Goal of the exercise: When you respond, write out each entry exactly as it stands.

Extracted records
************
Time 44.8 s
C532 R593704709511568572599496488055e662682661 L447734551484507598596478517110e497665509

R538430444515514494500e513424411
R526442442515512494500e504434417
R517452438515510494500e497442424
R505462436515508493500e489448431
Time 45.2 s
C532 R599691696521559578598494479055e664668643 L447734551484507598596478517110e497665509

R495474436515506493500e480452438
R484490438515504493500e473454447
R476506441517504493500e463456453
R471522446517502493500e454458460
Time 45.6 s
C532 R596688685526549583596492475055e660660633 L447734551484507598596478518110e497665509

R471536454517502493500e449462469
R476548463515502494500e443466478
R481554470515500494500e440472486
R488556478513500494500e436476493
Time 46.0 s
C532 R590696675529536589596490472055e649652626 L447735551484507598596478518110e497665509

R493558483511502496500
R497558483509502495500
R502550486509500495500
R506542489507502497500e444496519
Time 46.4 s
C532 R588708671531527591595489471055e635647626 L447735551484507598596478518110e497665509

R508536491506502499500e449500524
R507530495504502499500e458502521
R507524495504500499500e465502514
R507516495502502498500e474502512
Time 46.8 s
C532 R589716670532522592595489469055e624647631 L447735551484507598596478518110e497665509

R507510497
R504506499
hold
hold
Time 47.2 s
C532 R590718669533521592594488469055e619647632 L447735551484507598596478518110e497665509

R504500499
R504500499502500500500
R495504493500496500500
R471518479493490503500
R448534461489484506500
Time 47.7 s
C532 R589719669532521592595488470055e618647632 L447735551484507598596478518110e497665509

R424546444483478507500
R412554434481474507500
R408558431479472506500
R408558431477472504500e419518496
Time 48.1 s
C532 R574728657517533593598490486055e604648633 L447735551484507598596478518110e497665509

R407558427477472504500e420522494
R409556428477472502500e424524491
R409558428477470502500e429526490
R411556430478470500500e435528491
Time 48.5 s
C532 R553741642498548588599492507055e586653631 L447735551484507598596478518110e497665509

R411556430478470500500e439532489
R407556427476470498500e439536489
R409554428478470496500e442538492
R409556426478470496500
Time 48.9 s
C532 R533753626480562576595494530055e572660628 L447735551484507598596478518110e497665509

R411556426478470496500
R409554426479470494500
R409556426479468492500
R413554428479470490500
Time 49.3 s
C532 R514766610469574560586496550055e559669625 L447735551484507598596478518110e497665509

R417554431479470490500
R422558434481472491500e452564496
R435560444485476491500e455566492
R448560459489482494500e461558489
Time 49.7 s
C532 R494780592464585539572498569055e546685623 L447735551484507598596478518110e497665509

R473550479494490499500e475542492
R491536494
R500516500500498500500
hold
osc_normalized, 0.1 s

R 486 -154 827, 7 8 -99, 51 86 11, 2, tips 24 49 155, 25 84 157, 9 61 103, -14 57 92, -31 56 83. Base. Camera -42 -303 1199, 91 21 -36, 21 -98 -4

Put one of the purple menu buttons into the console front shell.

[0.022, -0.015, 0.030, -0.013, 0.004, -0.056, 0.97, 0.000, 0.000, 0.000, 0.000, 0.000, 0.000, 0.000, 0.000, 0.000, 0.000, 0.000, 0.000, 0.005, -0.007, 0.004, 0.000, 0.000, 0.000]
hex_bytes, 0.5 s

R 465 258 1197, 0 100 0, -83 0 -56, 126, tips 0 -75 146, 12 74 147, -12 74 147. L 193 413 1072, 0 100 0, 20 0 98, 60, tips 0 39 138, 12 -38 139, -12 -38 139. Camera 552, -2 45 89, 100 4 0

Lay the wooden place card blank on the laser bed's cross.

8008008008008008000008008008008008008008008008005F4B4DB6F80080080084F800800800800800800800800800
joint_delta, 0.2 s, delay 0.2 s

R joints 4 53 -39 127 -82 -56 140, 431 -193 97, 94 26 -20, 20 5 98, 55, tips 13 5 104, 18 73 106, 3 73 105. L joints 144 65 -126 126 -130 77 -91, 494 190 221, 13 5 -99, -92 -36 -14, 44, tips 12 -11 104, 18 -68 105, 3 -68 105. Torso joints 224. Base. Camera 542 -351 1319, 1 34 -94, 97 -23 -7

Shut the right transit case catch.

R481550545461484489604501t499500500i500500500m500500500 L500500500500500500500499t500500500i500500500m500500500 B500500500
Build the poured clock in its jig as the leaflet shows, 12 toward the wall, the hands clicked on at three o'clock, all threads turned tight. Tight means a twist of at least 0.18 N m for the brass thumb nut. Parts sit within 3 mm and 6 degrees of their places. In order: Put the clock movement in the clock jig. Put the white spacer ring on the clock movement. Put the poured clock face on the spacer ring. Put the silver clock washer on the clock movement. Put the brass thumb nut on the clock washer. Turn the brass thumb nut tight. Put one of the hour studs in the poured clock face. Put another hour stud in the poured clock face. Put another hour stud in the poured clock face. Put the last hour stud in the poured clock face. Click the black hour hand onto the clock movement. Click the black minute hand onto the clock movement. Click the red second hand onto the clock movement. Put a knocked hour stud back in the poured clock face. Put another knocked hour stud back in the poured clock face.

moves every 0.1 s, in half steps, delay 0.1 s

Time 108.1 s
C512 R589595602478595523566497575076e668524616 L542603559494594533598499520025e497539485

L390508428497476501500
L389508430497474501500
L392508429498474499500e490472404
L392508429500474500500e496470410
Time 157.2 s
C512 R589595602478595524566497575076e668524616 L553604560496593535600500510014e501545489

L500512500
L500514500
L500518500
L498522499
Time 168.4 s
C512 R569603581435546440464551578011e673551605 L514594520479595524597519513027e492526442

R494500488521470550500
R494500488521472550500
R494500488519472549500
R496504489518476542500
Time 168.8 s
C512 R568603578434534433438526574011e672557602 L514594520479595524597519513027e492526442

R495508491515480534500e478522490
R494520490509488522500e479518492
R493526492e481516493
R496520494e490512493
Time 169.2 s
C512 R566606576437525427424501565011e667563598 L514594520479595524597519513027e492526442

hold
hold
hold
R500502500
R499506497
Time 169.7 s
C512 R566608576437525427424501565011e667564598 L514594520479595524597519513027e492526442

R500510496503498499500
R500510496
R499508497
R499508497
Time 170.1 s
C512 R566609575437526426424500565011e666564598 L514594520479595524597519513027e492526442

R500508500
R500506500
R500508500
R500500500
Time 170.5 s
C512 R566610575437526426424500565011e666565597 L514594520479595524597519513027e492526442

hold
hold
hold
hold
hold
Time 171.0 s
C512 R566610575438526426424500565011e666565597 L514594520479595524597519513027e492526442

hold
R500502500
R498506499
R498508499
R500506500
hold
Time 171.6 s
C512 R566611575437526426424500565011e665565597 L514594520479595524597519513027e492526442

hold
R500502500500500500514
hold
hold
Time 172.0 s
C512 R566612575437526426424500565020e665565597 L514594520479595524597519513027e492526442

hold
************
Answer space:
Time 44.8 s
C532 R593704709511568572599496488055e662682661 L447734551484507598596478517110e497665509

R538430444515514494500e513424411
R526442442515512494500e504434417
R517452438515510494500e497442424
R505462436515508493500e489448431
Time 45.2 s
C532 R599691696521559578598494479055e664668643 L447734551484507598596478517110e497665509

R495474436515506493500e480452438
R484490438515504493500e473454447
R476506441517504493500e463456453
R471522446517502493500e454458460
Time 45.6 s
C532 R596688685526549583596492475055e660660633 L447734551484507598596478518110e497665509

R471536454517502493500e449462469
R476548463515502494500e443466478
R481554470515500494500e440472486
R488556478513500494500e436476493
Time 46.0 s
C532 R590696675529536589596490472055e649652626 L447735551484507598596478518110e497665509

R493558483511502496500
R497558483509502495500
R502550486509500495500
R506542489507502497500e444496519
Time 46.4 s
C532 R588708671531527591595489471055e635647626 L447735551484507598596478518110e497665509

R508536491506502499500e449500524
R507530495504502499500e458502521
R507524495504500499500e465502514
R507516495502502498500e474502512
Time 46.8 s
C532 R589716670532522592595489469055e624647631 L447735551484507598596478518110e497665509

R507510497
R504506499
hold
hold
Time 47.2 s
C532 R590718669533521592594488469055e619647632 L447735551484507598596478518110e497665509

R504500499
R504500499502500500500
R495504493500496500500
R471518479493490503500
R448534461489484506500
Time 47.7 s
C532 R589719669532521592595488470055e618647632 L447735551484507598596478518110e497665509

R424546444483478507500
R412554434481474507500
R408558431479472506500
R408558431477472504500e419518496
Time 48.1 s
C532 R574728657517533593598490486055e604648633 L447735551484507598596478518110e497665509

R407558427477472504500e420522494
R409556428477472502500e424524491
R409558428477470502500e429526490
R411556430478470500500e435528491
Time 48.5 s
C532 R553741642498548588599492507055e586653631 L447735551484507598596478518110e497665509

R411556430478470500500e439532489
R407556427476470498500e439536489
R409554428478470496500e442538492
R409556426478470496500
Time 48.9 s
C532 R533753626480562576595494530055e572660628 L447735551484507598596478518110e497665509

R411556426478470496500
R409554426479470494500
R409556426479468492500
R413554428479470490500
Time 49.3 s
C532 R514766610469574560586496550055e559669625 L447735551484507598596478518110e497665509

R417554431479470490500
R422558434481472491500e452564496
R435560444485476491500e455566492
R448560459489482494500e461558489
Time 49.7 s
C532 R494780592464585539572498569055e546685623 L447735551484507598596478518110e497665509

R473550479494490499500e475542492
R491536494
R500516500500498500500
hold
osc_normalized, 0.1 s

R 486 -154 827, 7 8 -99, 51 86 11, 2, tips 24 49 155, 25 84 157, 9 61 103, -14 57 92, -31 56 83. Base. Camera -42 -303 1199, 91 21 -36, 21 -98 -4

Put one of the purple menu buttons into the console front shell.

[0.022, -0.015, 0.030, -0.013, 0.004, -0.056, 0.97, 0.000, 0.000, 0.000, 0.000, 0.000, 0.000, 0.000, 0.000, 0.000, 0.000, 0.000, 0.000, 0.005, -0.007, 0.004, 0.000, 0.000, 0.000]
hex_bytes, 0.5 s

R 465 258 1197, 0 100 0, -83 0 -56, 126, tips 0 -75 146, 12 74 147, -12 74 147. L 193 413 1072, 0 100 0, 20 0 98, 60, tips 0 39 138, 12 -38 139, -12 -38 139. Camera 552, -2 45 89, 100 4 0

Lay the wooden place card blank on the laser bed's cross.

8008008008008008000008008008008008008008008008005F4B4DB6F80080080084F800800800800800800800800800
joint_delta, 0.2 s, delay 0.2 s

R joints 4 53 -39 127 -82 -56 140, 431 -193 97, 94 26 -20, 20 5 98, 55, tips 13 5 104, 18 73 106, 3 73 105. L joints 144 65 -126 126 -130 77 -91, 494 190 221, 13 5 -99, -92 -36 -14, 44, tips 12 -11 104, 18 -68 105, 3 -68 105. Torso joints 224. Base. Camera 542 -351 1319, 1 34 -94, 97 -23 -7

Shut the right transit case catch.

R481550545461484489604501t499500500i500500500m500500500 L500500500500500500500499t500500500i500500500m500500500 B500500500
Build the poured clock in its jig as the leaflet shows, 12 toward the wall, the hands clicked on at three o'clock, all threads turned tight. Tight means a twist of at least 0.18 N m for the brass thumb nut. Parts sit within 3 mm and 6 degrees of their places. In order: Put the clock movement in the clock jig. Put the white spacer ring on the clock movement. Put the poured clock face on the spacer ring. Put the silver clock washer on the clock movement. Put the brass thumb nut on the clock washer. Turn the brass thumb nut tight. Put one of the hour studs in the poured clock face. Put another hour stud in the poured clock face. Put another hour stud in the poured clock face. Put the last hour stud in the poured clock face. Click the black hour hand onto the clock movement. Click the black minute hand onto the clock movement. Click the red second hand onto the clock movement. Put a knocked hour stud back in the poured clock face. Put another knocked hour stud back in the poured clock face.

moves every 0.1 s, in half steps, delay 0.1 s

Time 108.1 s
C512 R589595602478595523566497575076e668524616 L542603559494594533598499520025e497539485

L390508428497476501500
L389508430497474501500
L392508429498474499500e490472404
L392508429500474500500e496470410
Time 157.2 s
C512 R589595602478595524566497575076e668524616 L553604560496593535600500510014e501545489

L500512500
L500514500
L500518500
L498522499
Time 168.4 s
C512 R569603581435546440464551578011e673551605 L514594520479595524597519513027e492526442

R494500488521470550500
R494500488521472550500
R494500488519472549500
R496504489518476542500
Time 168.8 s
C512 R568603578434534433438526574011e672557602 L514594520479595524597519513027e492526442

R495508491515480534500e478522490
R494520490509488522500e479518492
R493526492e481516493
R496520494e490512493
Time 169.2 s
C512 R566606576437525427424501565011e667563598 L514594520479595524597519513027e492526442

hold
hold
hold
R500502500
R499506497
Time 169.7 s
C512 R566608576437525427424501565011e667564598 L514594520479595524597519513027e492526442

R500510496503498499500
R500510496
R499508497
R499508497
Time 170.1 s
C512 R566609575437526426424500565011e666564598 L514594520479595524597519513027e492526442

R500508500
R500506500
R500508500
R500500500
Time 170.5 s
C512 R566610575437526426424500565011e666565597 L514594520479595524597519513027e492526442

hold
hold
hold
hold
hold
Time 171.0 s
C512 R566610575438526426424500565011e666565597 L514594520479595524597519513027e492526442

hold
R500502500
R498506499
R498508499
R500506500
hold
Time 171.6 s
C512 R566611575437526426424500565011e665565597 L514594520479595524597519513027e492526442

hold
R500502500500500500514
hold
hold
Time 172.0 s
C512 R566612575437526426424500565020e665565597 L514594520479595524597519513027e492526442

hold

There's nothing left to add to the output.